夢を見せる、ロマンを追う

森津あかね

ある探偵と怪盗の幕引き

「なあ、いい加減辞めたらどうだ」

 怪盗を窓辺まで追い詰めた探偵がふいにそう言った。追い詰められていたはずの怪盗は窓から逃げようとしていた動きを止め、静かに相手を見る。


 世界広しといえど、宿敵に廃業を勧められる怪盗というのも珍しい。


 今日の仕事は市長の隠し財産で、市長の住む大きな屋敷に侵入し、不当に取り立てられた税金を盗み出して大立ち回りをしたばかりだ。

 ここは潜伏している時計塔。流石に札束を盗み出してすぐに隠れ家まで行くのは難しく、一旦人の少ない場所に身を隠していた。そこへ華麗な推理をした探偵がやってきて、こうして話を持ちかけてきているというわけだ。


 怪盗は自分の稼業を、素晴らしい仕事で街の人々の耳目を楽しませる役割も大いに努めていると常に自負している。だからこそ、怪盗は探偵に問いかけた。

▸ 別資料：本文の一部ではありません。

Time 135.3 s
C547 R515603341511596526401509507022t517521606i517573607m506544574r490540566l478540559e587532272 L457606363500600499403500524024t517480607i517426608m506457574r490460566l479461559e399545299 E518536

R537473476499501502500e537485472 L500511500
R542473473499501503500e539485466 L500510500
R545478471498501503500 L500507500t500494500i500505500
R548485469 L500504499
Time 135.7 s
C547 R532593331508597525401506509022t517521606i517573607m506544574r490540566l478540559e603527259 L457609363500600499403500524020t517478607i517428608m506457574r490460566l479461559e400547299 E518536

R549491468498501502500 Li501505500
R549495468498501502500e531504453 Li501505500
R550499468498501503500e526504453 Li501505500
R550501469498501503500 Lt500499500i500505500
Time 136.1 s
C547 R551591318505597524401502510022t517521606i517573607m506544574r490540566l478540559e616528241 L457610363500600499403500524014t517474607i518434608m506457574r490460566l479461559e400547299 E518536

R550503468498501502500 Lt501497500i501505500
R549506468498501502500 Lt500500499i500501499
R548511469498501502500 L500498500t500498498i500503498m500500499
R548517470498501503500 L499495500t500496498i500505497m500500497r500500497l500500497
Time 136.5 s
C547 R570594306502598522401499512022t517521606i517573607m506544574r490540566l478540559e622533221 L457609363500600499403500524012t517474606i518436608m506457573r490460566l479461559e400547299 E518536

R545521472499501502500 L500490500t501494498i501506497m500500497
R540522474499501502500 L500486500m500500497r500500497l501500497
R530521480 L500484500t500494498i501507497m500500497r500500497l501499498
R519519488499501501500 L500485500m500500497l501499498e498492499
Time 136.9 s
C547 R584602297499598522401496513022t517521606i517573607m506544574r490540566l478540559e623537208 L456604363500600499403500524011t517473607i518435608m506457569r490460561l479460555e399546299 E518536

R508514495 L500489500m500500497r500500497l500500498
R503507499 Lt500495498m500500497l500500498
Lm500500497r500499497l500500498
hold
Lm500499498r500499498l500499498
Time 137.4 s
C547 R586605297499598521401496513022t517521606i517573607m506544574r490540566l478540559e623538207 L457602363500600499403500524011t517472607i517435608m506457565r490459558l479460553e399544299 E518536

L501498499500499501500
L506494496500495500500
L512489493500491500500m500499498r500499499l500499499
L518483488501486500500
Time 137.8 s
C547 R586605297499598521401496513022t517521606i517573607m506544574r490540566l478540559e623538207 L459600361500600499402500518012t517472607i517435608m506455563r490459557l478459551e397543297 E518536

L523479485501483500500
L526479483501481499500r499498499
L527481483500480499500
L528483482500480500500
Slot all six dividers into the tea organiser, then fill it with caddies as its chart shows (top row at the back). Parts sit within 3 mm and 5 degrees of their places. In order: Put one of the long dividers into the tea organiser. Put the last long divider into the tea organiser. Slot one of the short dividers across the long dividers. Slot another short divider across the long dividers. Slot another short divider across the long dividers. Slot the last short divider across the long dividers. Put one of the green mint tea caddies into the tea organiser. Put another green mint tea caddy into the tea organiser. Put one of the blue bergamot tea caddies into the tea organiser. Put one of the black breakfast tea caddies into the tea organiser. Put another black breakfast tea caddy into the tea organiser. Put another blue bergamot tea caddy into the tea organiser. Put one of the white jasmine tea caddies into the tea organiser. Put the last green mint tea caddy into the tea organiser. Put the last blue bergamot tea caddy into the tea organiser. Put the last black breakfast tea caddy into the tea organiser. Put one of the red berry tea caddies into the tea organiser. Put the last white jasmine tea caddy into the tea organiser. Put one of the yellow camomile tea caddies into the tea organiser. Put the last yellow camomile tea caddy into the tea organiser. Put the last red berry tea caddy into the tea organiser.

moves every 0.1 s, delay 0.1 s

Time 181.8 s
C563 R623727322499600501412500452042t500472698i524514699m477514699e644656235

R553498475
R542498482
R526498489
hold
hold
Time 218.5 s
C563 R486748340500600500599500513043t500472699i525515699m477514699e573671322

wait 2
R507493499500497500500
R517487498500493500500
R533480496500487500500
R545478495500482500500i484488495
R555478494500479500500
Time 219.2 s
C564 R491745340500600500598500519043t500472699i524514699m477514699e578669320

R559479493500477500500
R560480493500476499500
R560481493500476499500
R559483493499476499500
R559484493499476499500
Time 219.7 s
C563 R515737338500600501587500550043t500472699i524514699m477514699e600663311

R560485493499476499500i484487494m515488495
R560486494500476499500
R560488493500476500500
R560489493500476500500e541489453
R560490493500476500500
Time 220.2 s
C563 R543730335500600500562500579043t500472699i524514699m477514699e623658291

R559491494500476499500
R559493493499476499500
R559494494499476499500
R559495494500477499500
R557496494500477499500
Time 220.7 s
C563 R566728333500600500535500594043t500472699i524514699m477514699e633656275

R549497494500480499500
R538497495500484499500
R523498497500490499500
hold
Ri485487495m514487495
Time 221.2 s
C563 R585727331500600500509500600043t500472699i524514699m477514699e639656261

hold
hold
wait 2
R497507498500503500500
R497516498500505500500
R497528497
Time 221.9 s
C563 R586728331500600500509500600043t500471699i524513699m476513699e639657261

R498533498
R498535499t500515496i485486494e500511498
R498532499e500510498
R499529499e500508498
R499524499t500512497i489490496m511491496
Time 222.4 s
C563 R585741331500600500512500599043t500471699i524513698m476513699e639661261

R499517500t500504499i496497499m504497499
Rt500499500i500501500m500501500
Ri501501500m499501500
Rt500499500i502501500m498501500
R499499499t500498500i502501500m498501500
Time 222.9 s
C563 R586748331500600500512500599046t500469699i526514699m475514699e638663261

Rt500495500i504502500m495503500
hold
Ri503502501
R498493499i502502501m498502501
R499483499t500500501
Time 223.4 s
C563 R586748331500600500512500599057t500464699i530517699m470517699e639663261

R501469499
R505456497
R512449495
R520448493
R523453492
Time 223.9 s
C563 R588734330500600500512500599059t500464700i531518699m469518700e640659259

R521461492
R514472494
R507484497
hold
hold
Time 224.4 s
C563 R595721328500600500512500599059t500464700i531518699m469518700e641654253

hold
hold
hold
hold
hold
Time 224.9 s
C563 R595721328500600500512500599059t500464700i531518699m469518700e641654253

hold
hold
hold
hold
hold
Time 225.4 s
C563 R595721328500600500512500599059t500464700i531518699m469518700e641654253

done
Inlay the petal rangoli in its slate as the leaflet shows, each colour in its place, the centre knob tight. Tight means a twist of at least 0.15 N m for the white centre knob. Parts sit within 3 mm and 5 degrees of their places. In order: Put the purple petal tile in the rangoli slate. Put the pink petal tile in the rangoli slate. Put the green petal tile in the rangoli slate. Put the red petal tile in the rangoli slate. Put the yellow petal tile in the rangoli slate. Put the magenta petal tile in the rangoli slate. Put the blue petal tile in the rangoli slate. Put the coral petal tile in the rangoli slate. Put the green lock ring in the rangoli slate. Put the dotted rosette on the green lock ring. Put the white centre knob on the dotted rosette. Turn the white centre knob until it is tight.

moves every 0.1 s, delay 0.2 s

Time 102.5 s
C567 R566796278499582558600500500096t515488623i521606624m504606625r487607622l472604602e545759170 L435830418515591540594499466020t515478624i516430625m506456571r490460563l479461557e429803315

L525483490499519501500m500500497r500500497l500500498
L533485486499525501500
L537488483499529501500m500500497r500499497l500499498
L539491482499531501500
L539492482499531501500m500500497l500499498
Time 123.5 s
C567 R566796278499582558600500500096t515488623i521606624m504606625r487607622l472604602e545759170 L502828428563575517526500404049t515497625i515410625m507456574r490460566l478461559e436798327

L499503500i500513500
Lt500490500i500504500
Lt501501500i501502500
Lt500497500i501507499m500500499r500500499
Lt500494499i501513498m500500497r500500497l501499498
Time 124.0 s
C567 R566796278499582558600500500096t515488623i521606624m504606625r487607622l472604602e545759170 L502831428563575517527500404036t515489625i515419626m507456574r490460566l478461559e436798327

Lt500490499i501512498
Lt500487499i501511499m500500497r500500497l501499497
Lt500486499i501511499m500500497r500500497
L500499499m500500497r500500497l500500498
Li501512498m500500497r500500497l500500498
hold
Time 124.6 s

「辞める? 私は今夜も人々に上質なエンターテイメントを提供できたと考えていたのだがね。君は私の脚本がお気に召さなかったかな、探偵くん」

 それは、怪盗と探偵が本当は裏で繋がっていることを示す言葉だ。

 怪盗が舞台を用意して、探偵に謎を解かせ、犯行を未然に防がせたり、怪盗を追わせたりする。この街で起きる探偵と怪盗の事件は自作自演の舞台なのだ。そういう意味でも、脚本を作った怪盗は自分の舞台に自信を持っていた。

 そのことを言葉から感じ取った探偵は一瞬だけ相手を傷付けたことに怯えた顔をしたが、それを振り払うように首を横に振って答えた。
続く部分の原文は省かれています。